O combustível, aliás, vinha sofrendo quedas consecutivas entre janeiro e maio. Hoje, o valor médio da gasolina é de R$ 4,32, aponta o estudo. O principal motivo do aumento é a retomada das atividades econômicas após a crise causada pela pandemia do novo coronavírus. Com o afrouxamento das restrições, os carros voltaram a circular e, como manda a lei da oferta e da procura, o preço subiu.

Por falar em salto, algumas capitais abusaram do bolso do consumidor e elevaram seus preços em quase 10% no período. É o caso do Rio Grande do Norte, com 9,49% a mais no preço da gasolina. Por outro lado, Amazonas (-3,99%) foi o único Estado a registrar queda no valor do combustível no respectivo mês.

João Pessoa tem a gasolina mais barata do Brasil. No estado, o motorista desembolsa média de R$ 3,97. Aliás, a capital paraibana e a cidade de Curitiba (PR) – que cobra R$ R$ 3,99 pelo litro da gasolina – são as únicas capitais com preços inferiores a R$ 4.

Na outra ponta, Rio Branco (AC) foi a capital que registrou maior preço médio da gasolina em julho: R$ 4,78.

Mais cara, porém boa

Hoje, (3) é a data limite para que os produtores de combustíveis atendam à missão de produzir a nova gasolina a ser vendida no País. Com especificações aprimoradas, um dos objetivos é a melhora no consumo dos veículos. Outro ponto é a redução na emissão de poluentes.

Conforme noticiado pelo Jornal do Carro, as novas normas estabelecidas pela Agência Nacional do Petróleo, Gás Natural e Biocombustíveis (ANP) na Resolução nº 807/2020 determinam novas especificações para a gasolina. A finalidade é aumentar a qualidade do combustível e dificultar a adulteração.

Existem dois parâmetros de octanagem – MON (Motor Octane Number) e RON (Research Octane Number). No Brasil, só era especificada a octanagem MON e o índice antidetonante (IAD), que é a média entre MON e RON. O valor mínimo de octanagem RON, para a gasolina comum, será 92, a partir de hoje (3), e 93, a partir de 1º de janeiro de 2022. A gasolina premium, também a partir de hoje, fica em 97.

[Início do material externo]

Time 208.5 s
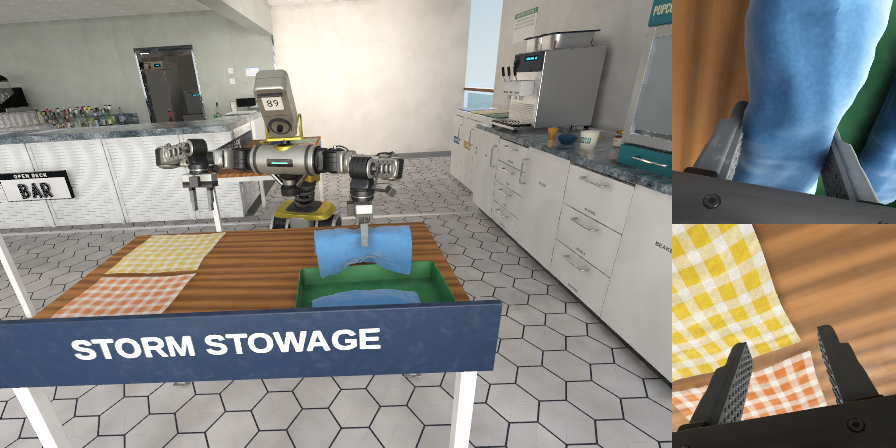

Além de estabelecer as novas especificações da gasolina, a Resolução determina, ainda, as obrigações quanto ao controle da qualidade. O lado B da história é que a gasolina ficará mais cara.

Importadoras já estão pagando cerca de R$ 0,07 a mais pelo novo combustível. Ou seja, o repasse certamente, será feito ao consumidor. E não deverá ser de apenas R$ 0,7.